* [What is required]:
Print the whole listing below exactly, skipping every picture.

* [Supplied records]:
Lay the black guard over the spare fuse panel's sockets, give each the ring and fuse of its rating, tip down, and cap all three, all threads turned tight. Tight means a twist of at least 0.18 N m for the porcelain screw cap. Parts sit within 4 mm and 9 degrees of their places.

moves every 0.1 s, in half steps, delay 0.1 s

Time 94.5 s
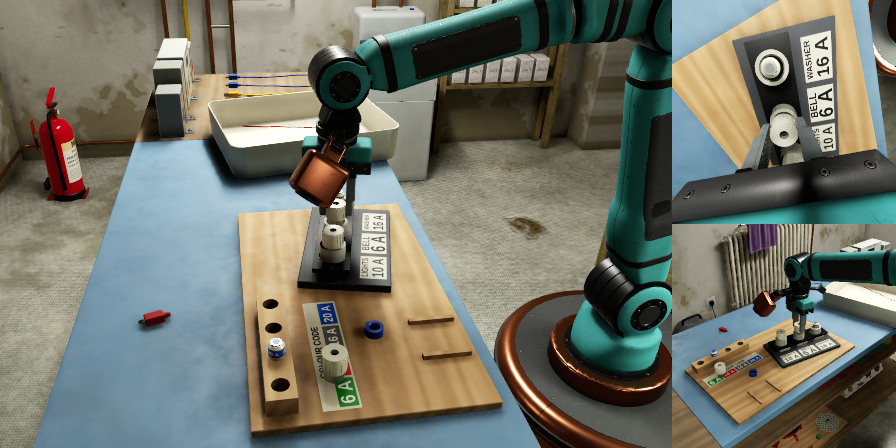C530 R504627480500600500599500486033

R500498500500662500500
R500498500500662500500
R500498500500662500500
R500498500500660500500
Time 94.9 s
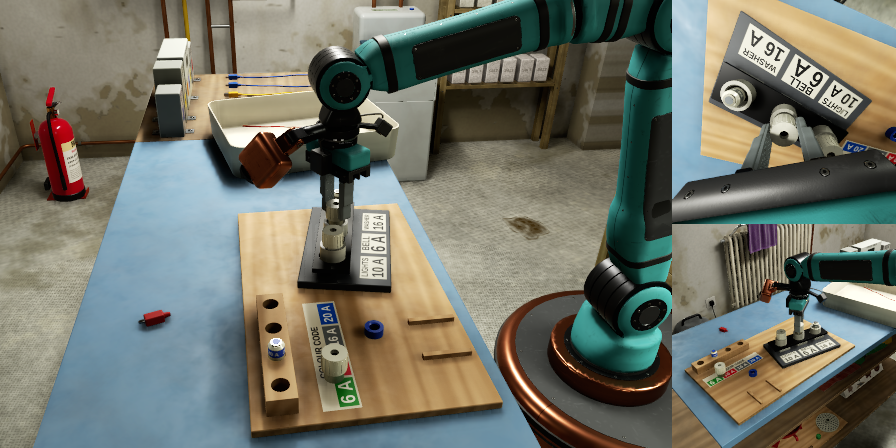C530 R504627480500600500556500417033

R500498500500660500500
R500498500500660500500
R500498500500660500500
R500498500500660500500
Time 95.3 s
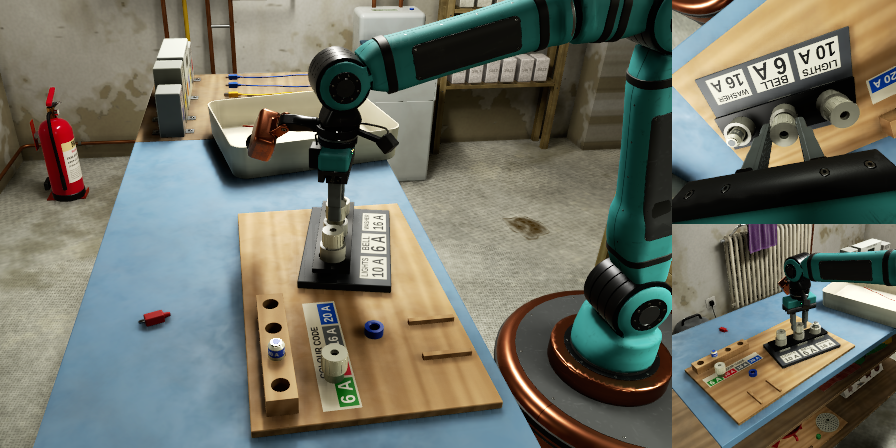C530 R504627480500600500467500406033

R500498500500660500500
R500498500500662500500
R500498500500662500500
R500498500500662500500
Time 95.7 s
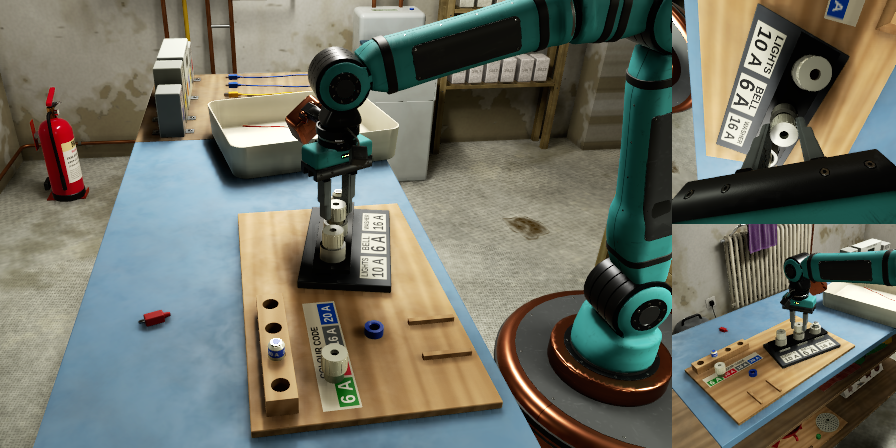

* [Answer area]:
Lay the black guard over the spare fuse panel's sockets, give each the ring and fuse of its rating, tip down, and cap all three, all threads turned tight. Tight means a twist of at least 0.18 N m for the porcelain screw cap. Parts sit within 4 mm and 9 degrees of their places.

moves every 0.1 s, in half steps, delay 0.1 s

Time 94.5 s
C530 R504627480500600500599500486033

R500498500500662500500
R500498500500662500500
R500498500500662500500
R500498500500660500500
Time 94.9 s
C530 R504627480500600500556500417033

R500498500500660500500
R500498500500660500500
R500498500500660500500
R500498500500660500500
Time 95.3 s
C530 R504627480500600500467500406033

R500498500500660500500
R500498500500662500500
R500498500500662500500
R500498500500662500500
Time 95.7 s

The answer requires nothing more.